Symlinks for cross-volume or file linking.

  1. Create symbolic link to directory (cross-volume):
    mklink /D "C:\Photos" "D:\PhotoStorage"

    Cross-drive. Admin needed for /D.

  2. Create symbolic link to file:
    mklink "C:\config.json" "D:\Shared\config.json"

    File-level. Admin needed.

  3. Pros:
    • Cross-volume.
    • Files and directories.
    • Can target network shares.
    • Can target relative paths.
  4. Cons:
    • Admin rights required (or Developer Mode: Settings → Privacy & security → For developers → Developer Mode).
    • Some apps don’t follow symlinks correctly.
    • Backups may treat differently.
  5. Use cases: share config files between locations; alias a folder on different drive; reorganize without moving data.
  6. For removing symlink: del "C:\config.json" (for file) or rmdir "C:\Photos" (for directory).

This is the symlink usage.

Method 3: Use Developer Mode to avoid admin for symlinks

For frequent symlink users.

  1. Open Settings → Privacy & security → For developers.
  2. Toggle Developer Mode on.
  3. Now you can create symlinks without admin (in normal command prompt).
  4. For script automation: useful in build systems, dotfile management.
  5. For npm / yarn package managers: heavy symlink users. Developer Mode helps.
  6. For checking: mklink /D "C:\test" "D:\target" as regular user. Should succeed.
  7. For PowerShell: New-Item -ItemType SymbolicLink -Path "C:\test" -Target "D:\target". Same Admin / Dev Mode requirement.
  8. For corporate-managed PCs: Developer Mode may be restricted via Group Policy.

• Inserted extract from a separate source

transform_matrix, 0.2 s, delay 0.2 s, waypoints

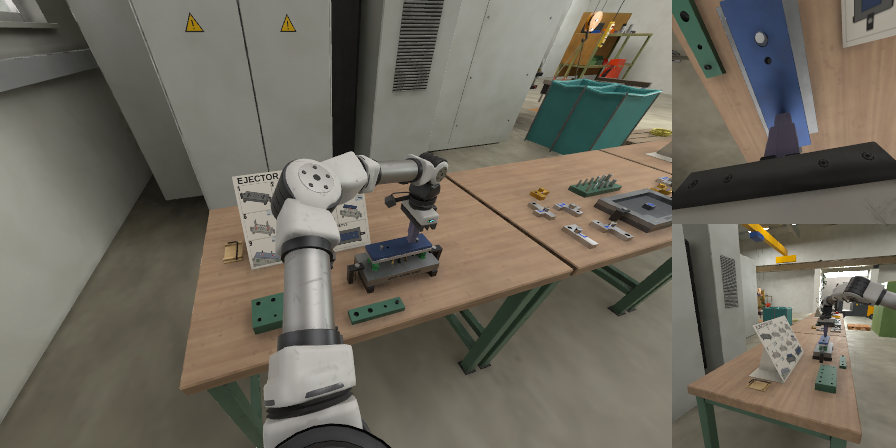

This is the dev-friendly setup.

How to verify the fix worked

  • Junction created without admin prompt.
  • Symbolic link created with admin (or in Developer Mode).
  • dir shows links with target paths.
  • Apps access content through link as if it were local.
  • Removing link doesn’t delete target.

If none of these work

If links don’t work: FAT32 / exFAT: don’t support reparse points. NTFS only. Cross-PC network: junction can’t target network share. Use symbolic link. For specific apps: some installers don’t follow symlinks. Try junction. For Sysprep / image deployment: links can complicate. Carefully manage. For Git repos with symlinks: Git on Windows handles symlinks; enable via git config --global core.symlinks true. For chronic permission issues: take ownership of target directory before linking. For Linux subsystem (WSL): different symlink mechanism. WSL symlinks are Linux symlinks, separate from Windows symlinks.

Bottom line: Junctions (mklink /J): same-volume directories only, no admin. Symbolic links (mklink /D or for files): cross-volume, files OK, admin (or Developer Mode) needed. Pick by scope of your linking need.